Yes, we're aware of this (though I don't know the details of how selser works), and that we're not using it currently. It's worth looking into, though.

But, while you are looking at this whole issue, worth thinking about that aspect as well. I am not familiar how and where Flow stores its wikitext/html to offer any other concrete suggestions at this time.

In production, the stored format is Parsoid HTML. The wikitext is not stored anywhere (except for topic titles, where the format is currently plain text but will soon be a minimalistic subset of wikitext based on Linker::formatLinksInComment).

We store content in External Store; there is no corresponding page for the actual HTML content (there are board and topic core pages, but probably not really relevant). Every edit of any Flow content has a UUID.

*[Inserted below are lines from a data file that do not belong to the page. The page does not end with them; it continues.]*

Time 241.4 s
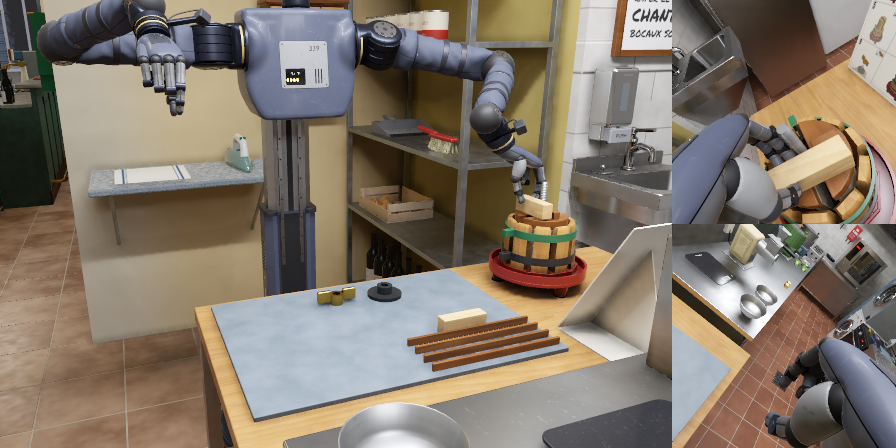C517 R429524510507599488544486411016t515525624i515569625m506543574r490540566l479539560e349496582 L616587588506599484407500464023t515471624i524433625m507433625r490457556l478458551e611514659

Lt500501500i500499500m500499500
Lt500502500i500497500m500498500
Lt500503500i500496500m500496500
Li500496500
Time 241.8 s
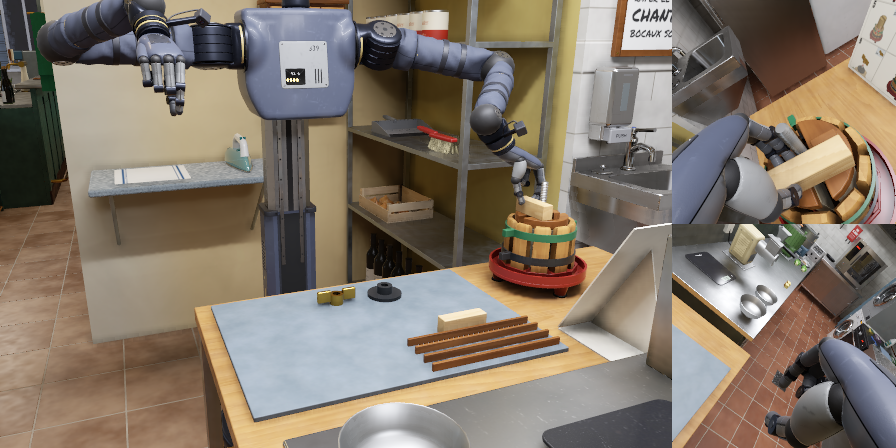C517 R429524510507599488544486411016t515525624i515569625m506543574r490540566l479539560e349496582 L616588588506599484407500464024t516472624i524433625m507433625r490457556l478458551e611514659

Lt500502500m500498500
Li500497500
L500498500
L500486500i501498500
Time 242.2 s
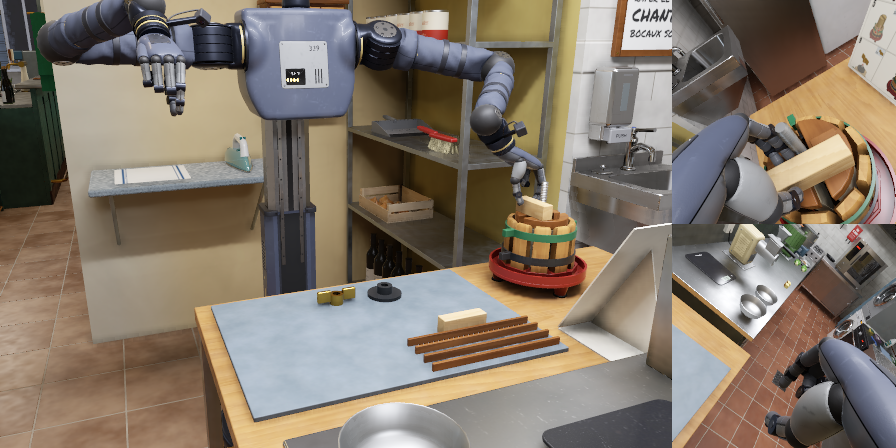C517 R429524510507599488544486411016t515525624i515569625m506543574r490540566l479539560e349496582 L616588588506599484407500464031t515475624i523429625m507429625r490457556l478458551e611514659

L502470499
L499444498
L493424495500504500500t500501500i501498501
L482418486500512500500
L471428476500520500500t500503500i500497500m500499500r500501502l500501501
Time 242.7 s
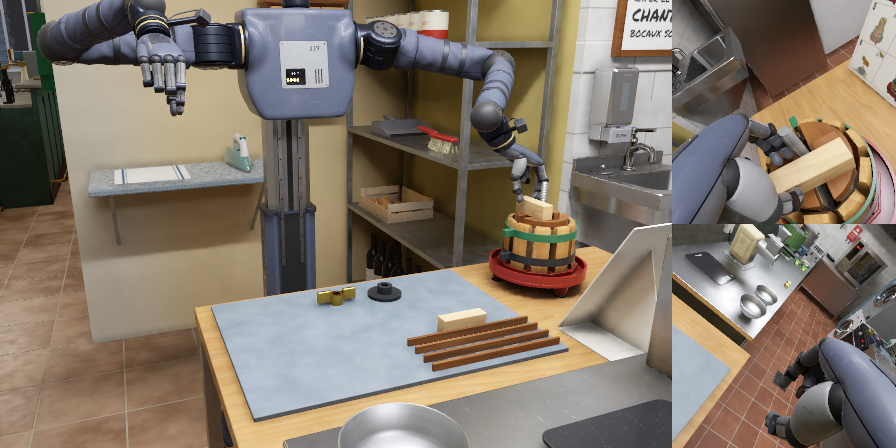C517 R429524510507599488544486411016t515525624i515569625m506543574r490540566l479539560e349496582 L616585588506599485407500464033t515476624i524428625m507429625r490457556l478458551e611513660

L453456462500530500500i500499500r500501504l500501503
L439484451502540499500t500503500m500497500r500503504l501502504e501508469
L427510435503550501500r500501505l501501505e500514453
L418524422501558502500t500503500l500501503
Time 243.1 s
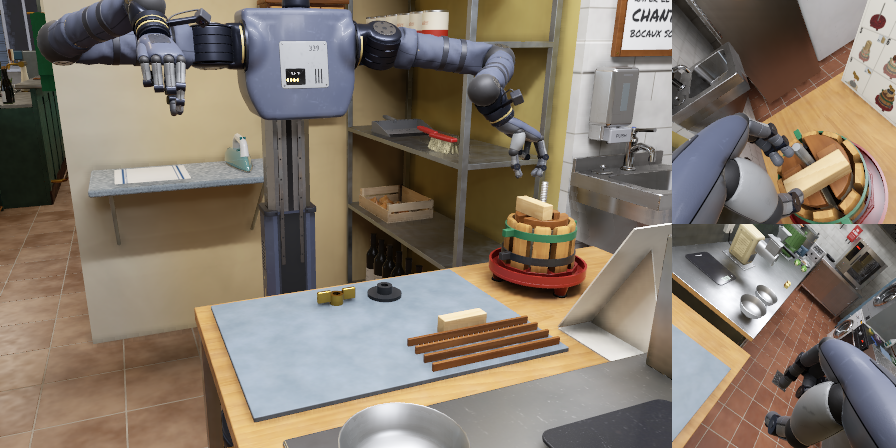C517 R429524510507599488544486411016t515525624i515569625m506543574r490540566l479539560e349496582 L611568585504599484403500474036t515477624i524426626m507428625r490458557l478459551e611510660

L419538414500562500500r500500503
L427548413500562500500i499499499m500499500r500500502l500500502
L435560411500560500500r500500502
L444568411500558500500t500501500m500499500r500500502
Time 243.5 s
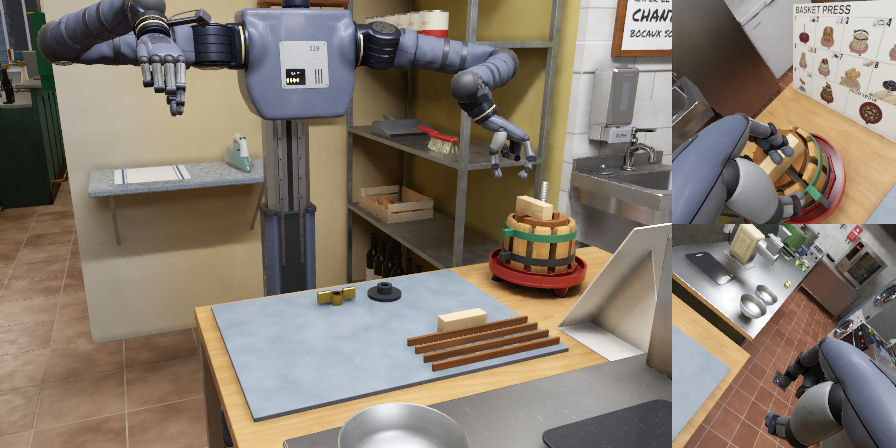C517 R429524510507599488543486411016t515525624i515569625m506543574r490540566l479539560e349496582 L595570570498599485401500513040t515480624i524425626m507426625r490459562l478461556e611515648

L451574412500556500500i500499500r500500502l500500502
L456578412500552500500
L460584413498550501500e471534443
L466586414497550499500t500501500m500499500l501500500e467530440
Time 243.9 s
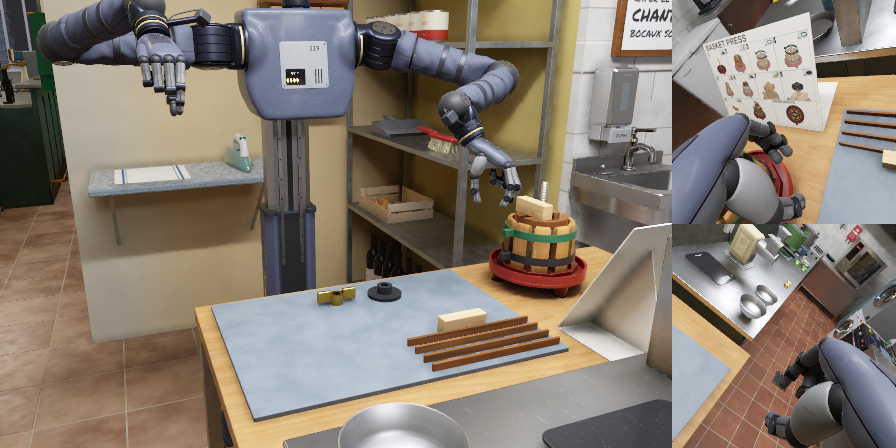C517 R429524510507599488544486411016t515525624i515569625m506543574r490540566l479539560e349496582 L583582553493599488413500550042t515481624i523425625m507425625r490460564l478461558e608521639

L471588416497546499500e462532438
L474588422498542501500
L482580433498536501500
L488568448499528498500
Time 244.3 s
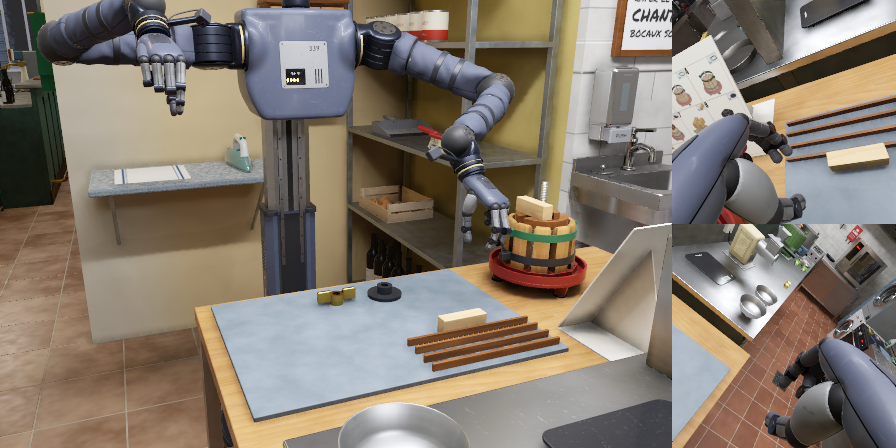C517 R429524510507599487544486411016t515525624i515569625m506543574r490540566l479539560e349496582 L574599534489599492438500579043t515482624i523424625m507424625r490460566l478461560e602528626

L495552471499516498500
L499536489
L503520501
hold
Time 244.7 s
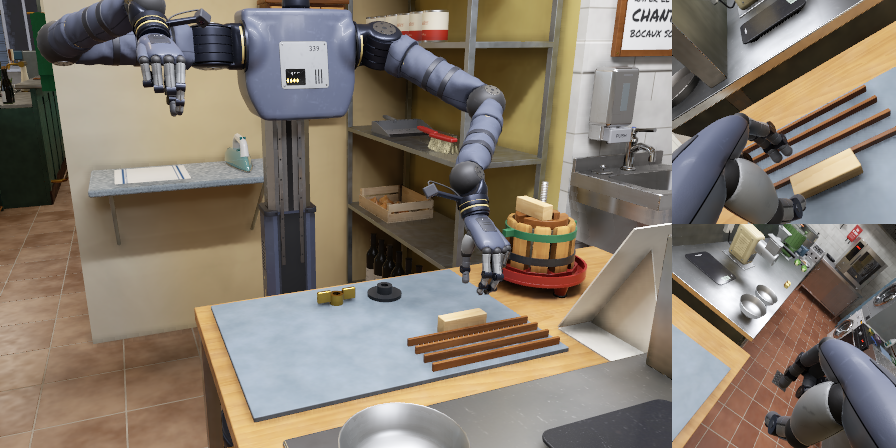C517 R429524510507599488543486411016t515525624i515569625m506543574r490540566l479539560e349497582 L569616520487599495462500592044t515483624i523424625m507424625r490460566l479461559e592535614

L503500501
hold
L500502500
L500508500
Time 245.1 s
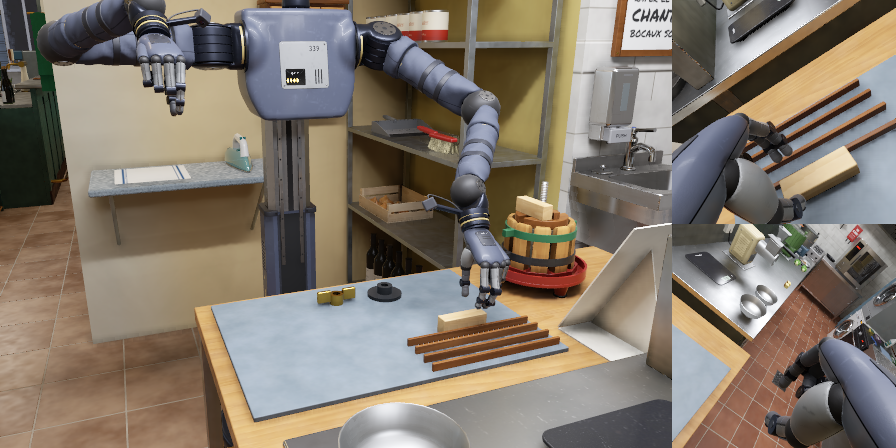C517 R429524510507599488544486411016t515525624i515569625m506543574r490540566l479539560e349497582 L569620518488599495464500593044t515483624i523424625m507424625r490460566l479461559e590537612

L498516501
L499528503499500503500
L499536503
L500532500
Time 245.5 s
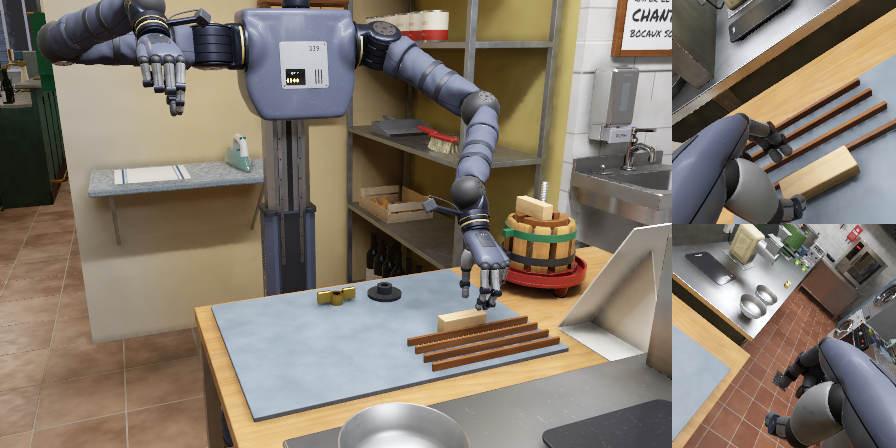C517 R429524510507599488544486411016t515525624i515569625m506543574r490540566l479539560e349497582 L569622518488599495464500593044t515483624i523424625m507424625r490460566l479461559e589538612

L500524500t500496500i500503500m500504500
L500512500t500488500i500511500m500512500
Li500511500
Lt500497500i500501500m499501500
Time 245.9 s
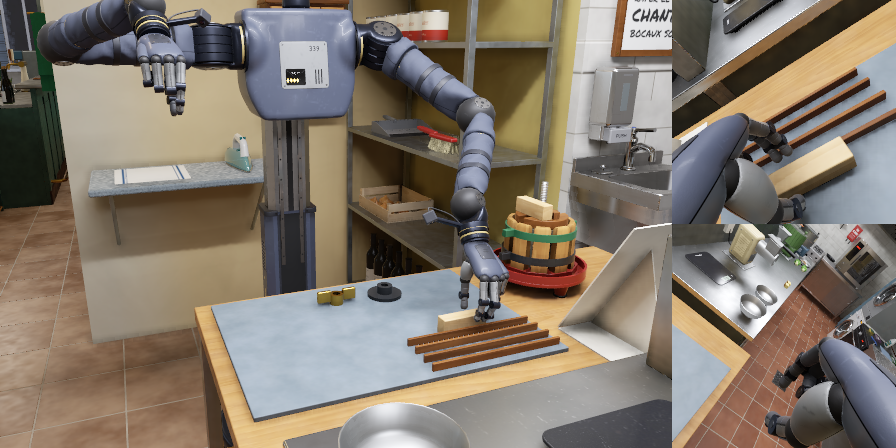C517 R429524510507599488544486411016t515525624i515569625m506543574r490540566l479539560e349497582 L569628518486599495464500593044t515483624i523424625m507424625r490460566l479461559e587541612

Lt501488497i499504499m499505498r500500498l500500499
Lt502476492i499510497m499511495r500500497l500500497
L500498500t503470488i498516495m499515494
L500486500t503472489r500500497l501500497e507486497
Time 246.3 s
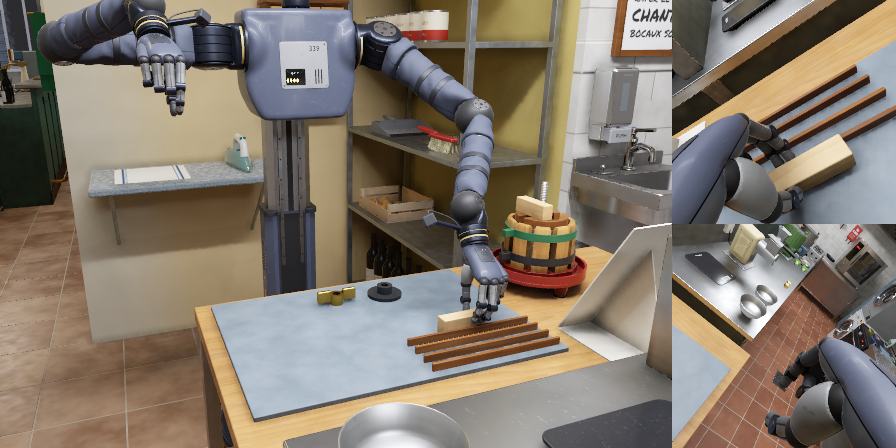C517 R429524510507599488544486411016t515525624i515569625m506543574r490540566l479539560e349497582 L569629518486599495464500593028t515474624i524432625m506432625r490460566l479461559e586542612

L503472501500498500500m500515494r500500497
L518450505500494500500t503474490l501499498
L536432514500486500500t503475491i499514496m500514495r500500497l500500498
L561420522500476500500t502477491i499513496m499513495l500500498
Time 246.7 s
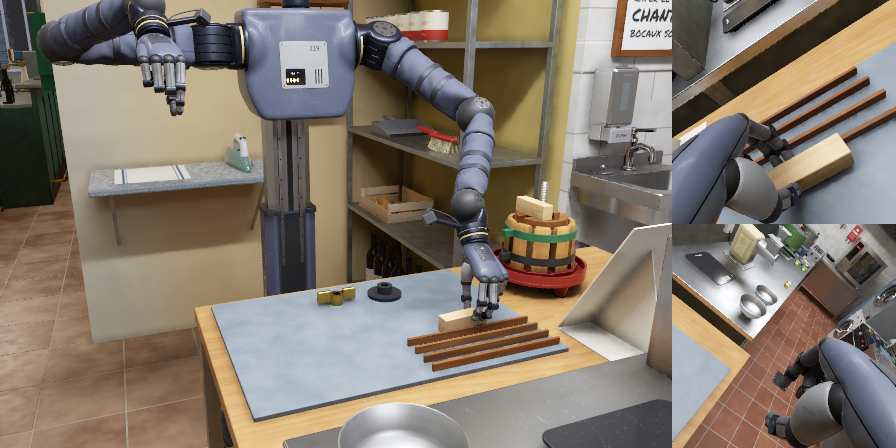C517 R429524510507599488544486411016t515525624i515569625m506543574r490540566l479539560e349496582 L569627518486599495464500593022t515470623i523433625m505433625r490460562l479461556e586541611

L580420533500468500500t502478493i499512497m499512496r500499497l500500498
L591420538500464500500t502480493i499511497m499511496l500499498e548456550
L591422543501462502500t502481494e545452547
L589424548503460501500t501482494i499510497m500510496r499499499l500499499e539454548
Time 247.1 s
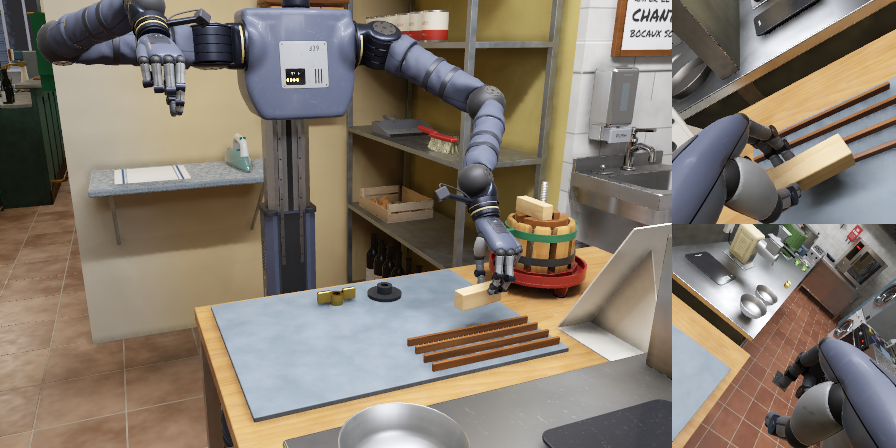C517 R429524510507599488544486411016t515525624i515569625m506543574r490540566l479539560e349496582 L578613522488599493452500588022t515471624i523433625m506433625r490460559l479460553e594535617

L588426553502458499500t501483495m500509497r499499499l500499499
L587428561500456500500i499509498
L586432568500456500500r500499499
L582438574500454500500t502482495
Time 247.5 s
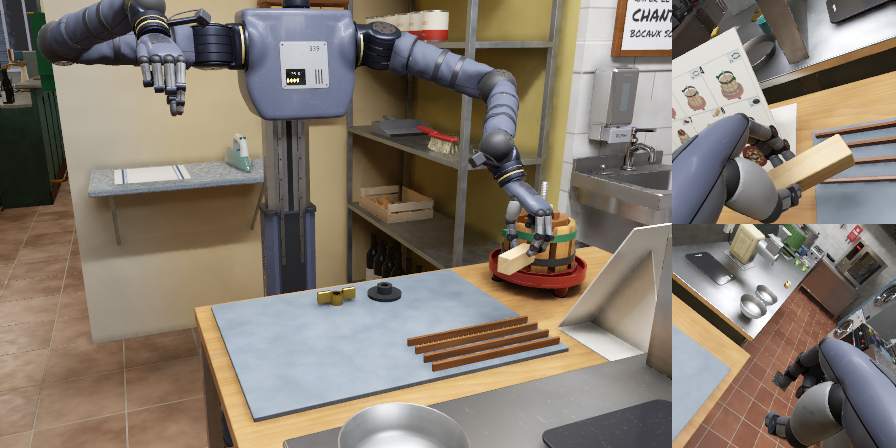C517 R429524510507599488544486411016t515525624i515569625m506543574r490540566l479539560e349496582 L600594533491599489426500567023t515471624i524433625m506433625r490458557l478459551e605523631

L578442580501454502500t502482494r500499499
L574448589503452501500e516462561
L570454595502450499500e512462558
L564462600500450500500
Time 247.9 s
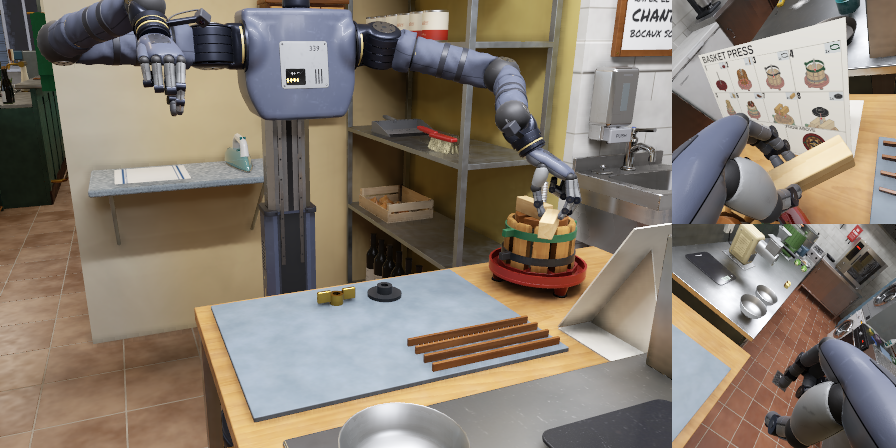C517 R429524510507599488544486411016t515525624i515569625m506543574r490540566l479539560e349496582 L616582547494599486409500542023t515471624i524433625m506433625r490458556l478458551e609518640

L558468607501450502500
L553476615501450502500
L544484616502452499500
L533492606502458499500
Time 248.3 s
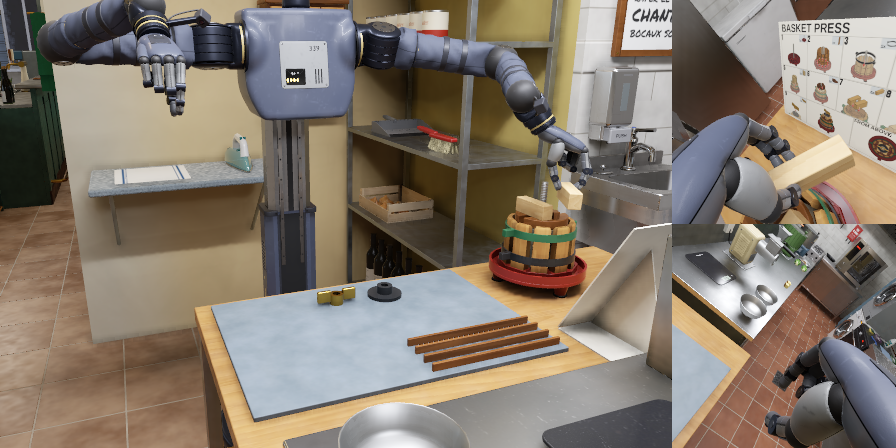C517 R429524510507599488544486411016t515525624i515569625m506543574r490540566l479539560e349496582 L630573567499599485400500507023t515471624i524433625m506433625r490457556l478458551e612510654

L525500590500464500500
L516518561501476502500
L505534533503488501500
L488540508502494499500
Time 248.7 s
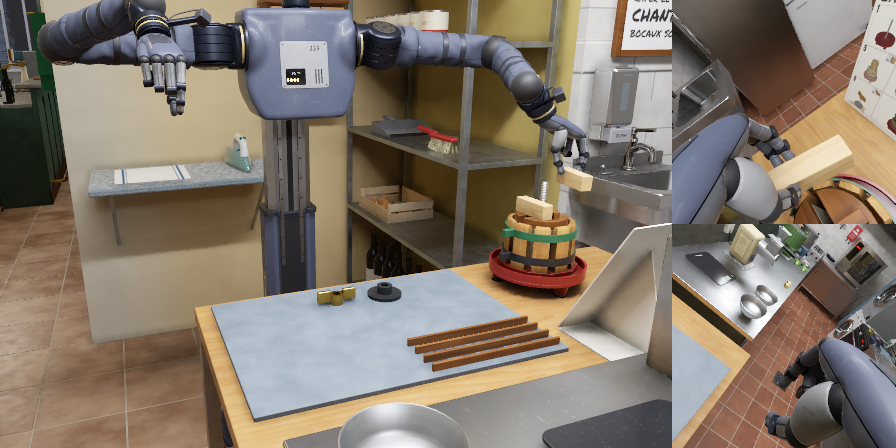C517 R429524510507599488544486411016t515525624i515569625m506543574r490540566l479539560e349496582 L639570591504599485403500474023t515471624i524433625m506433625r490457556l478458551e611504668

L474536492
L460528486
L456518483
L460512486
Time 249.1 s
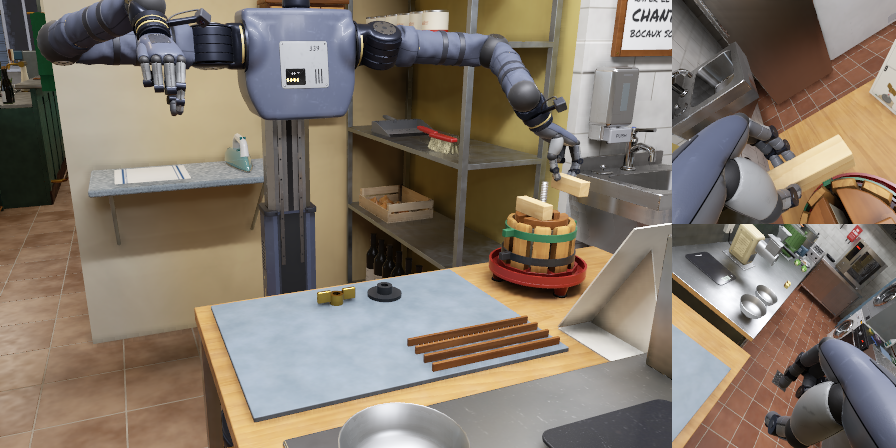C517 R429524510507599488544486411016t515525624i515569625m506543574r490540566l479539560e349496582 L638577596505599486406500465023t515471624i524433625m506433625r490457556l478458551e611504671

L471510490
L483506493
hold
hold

In T115236#1726500, @Mattflaschen wrote:

@Arlolra is there a version of that URL using transform?

We currently use:

/restbase/local/v1/transform/wikitext/to/html/

I think this is something that RESTBase would have to support since it always splits apart html and data-parsoid and which is what I was suggesting in T115236#1724854

Change 246427 had a related patch set uploaded (by Catrope):
Temporarily disable RESTbase support to avoid data-parsoid issues

https://gerrit.wikimedia.org/r/246427

Change 246427 had a related patch set uploaded (by Catrope):
Temporarily disable RESTbase support to avoid data-parsoid issues

https://gerrit.wikimedia.org/r/246427

This works around the issue by bypassing RESTbase and going through Parsoid directly, but we should still figure out a long-term approach that also supports selser.

Perhaps we could have a pagebundle-like API that gets the stored HTML content for a Flow UUID?

Change 246427 merged by jenkins-bot:
Temporarily disable RESTbase support to avoid data-parsoid issues

https://gerrit.wikimedia.org/r/246427

Alsee added a subscriber: Alsee.Oct 15 2015, 10:33 AM

Change 249026 had a related patch set uploaded (by Mattflaschen):
Temporarily disable RESTbase support to avoid data-parsoid issues

https://gerrit.wikimedia.org/r/249026

Change 249026 merged by jenkins-bot:
Temporarily disable RESTbase support to avoid data-parsoid issues

https://gerrit.wikimedia.org/r/249026

Arlolra moved this task from Backlog to Non-Parsoid Tasks on the Parsoid board.Feb 5 2016, 5:52 AM
J5lx added a subscriber: J5lx.Jul 16 2016, 12:05 PM
GWicke lowered the priority of this task from High to Normal.Oct 12 2016, 5:26 PM
ssastry closed this task as Resolved.Nov 21 2016, 5:49 PM
ssastry claimed this task.

Looks like this issue has been resolved once Flow moved from talking with RESTBase to talking with Parsoid. I am going to close this now. Please open a new ticket if there is anything to be addressed on the Parsoid end.